Introduction to models and layers

Model is one of the key concepts in the field of deep learning. Roughly speaking, a model represents a specific deep learning algorithm, which maps a group of input variables to another group of outputs. In Paddle, a model holds the following two contents:

  1. A series of layers to perform the variable mapping (forward pass).

  2. A group of parameters updateid repeatedly along with the training process.

In this guide, you will learn how to define and make use of models in Paddle, and further understand the relationship between models and layers.

Defining models and layers in Paddle

In Paddle, most models consist of a series of layers. Layer serves as the foundamental logical unit of a model, composed of two parts: the variable that participates in the computation and the operator(s) that actually perform the execution.

Contructing a model from scratch could be painful, with tons of nested codes to write and maintain. To make life easier, Paddle provides foundamental data structure paddle.nn.Layer to simplify the contruction of layer or model. One may easily inherit from paddle.nn.Layer to define thier custom layers or models. In addition, since both model and layer are essentially inherited from paddle.nn.Layer, model is nothing but a special layer in Paddle.

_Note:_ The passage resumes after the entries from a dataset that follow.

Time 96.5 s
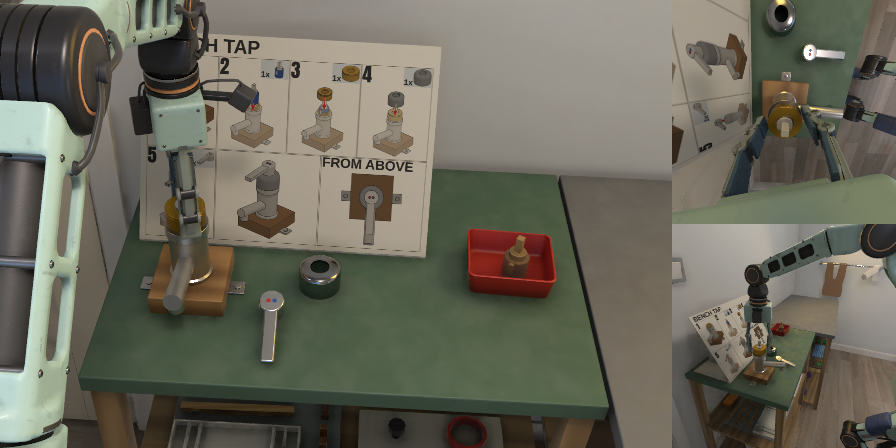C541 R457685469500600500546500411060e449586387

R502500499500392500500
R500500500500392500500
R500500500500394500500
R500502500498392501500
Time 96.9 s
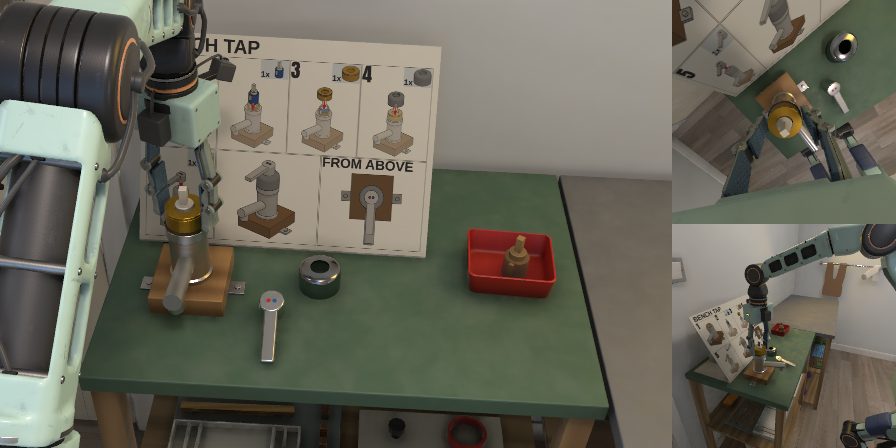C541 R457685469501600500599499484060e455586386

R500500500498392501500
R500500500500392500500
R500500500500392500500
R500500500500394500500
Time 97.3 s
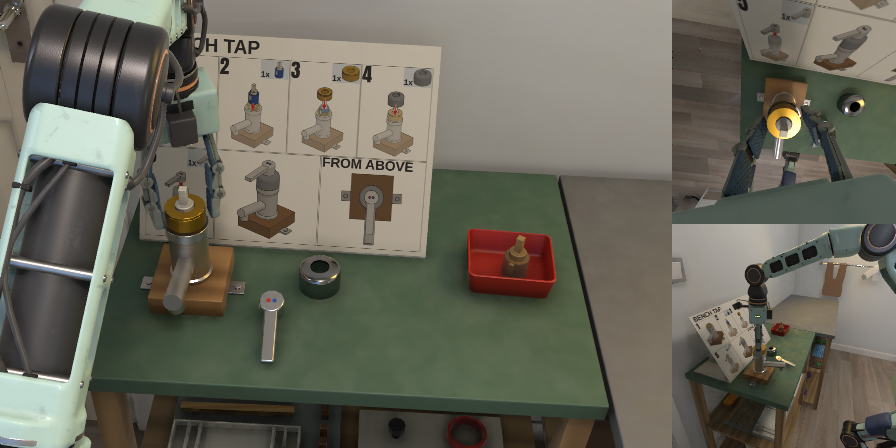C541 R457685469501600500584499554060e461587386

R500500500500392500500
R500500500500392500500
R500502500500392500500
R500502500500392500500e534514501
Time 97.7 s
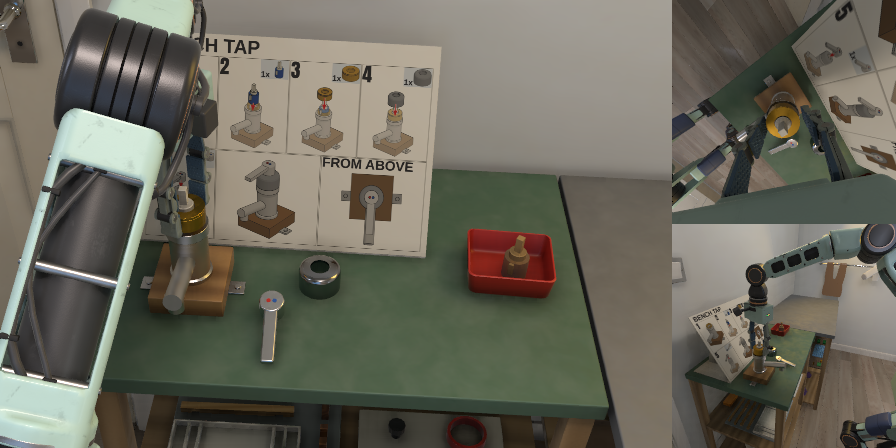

Now let us construct a model using paddle.nn.Layer:

class Model(paddle.nn.Layer):

    def __init__(self):
        super().__init__()
        self.flatten = paddle.nn.Flatten()

    def forward(self, inputs):
        y = self.flatten(inputs)
        return y

Here we contructed a Model which inherited from paddle.nn.Layer. This model only holds a single layer of paddle.nn.Flatten, which flattens the input variables inputs upon execution.

Sublayers

As discussed in the above section, a model is a special paddle.nn.Layer that holds a series of sublayers. Paddle provides a series of interfaces to visit and modify these sublayers in a model.

Taking the model we just constructed as an example, let’s say we would like to print all its sublayers:

model = Model()
print(model.sublayers())

print("--------------------------")

for item in model.named_sublayers():
    print(item)
[Flatten()]
--------------------------
('flatten', Flatten())

As we can see, model.sublayers() allows us to access all the sublayers of a model (Remember there’s only a single paddle.nn.Flatten layer in the model).

We can also iterate through the sublayers via model.named_sublayers(), which returns a tuple of (sublayer_name(‘flatten’), sublayer_object(paddle.nn.Flatten))

Now if we would like to further add a sublayer:

fc = paddle.nn.Linear(10, 3)
model.add_sublayer("fc", fc)
print(model.sublayers())
[Flatten(), Linear(in_features=10, out_features=3, dtype=float32)]

As we can see, model.add_sublayer() appends another paddle.nn.Linear sublayer to the model, resulting in two sublayers in the model: paddle.nn.Flatten and paddle.nn.Linear

In the scenario where thousands of sublayers were added to a single model, one may request an interface to efficiently batch-modify all the sublayers. One may define a custom function and use apply() interface to apply that function to each of the sublayers of the model.

def function(layer):
    print(layer)

model.apply(function)
Flatten()
Linear(in_features=10, out_features=3, dtype=float32)
Model(
  (flatten): Flatten()
  (fc): Linear(in_features=10, out_features=3, dtype=float32)
)

Here we defined a function taking layer as argument, which further prints out the layer information. By calling model.apply() we applied the function to all the sublayers of the model and had each layer printed.

Another interface for batch-processing is children() or named_children(). These two interfaces allow us to iterate through each sublayer:

sublayer_iter = model.children()
for sublayer in sublayer_iter:
    print(sublayer)
Flatten()
Linear(in_features=10, out_features=3, dtype=float32)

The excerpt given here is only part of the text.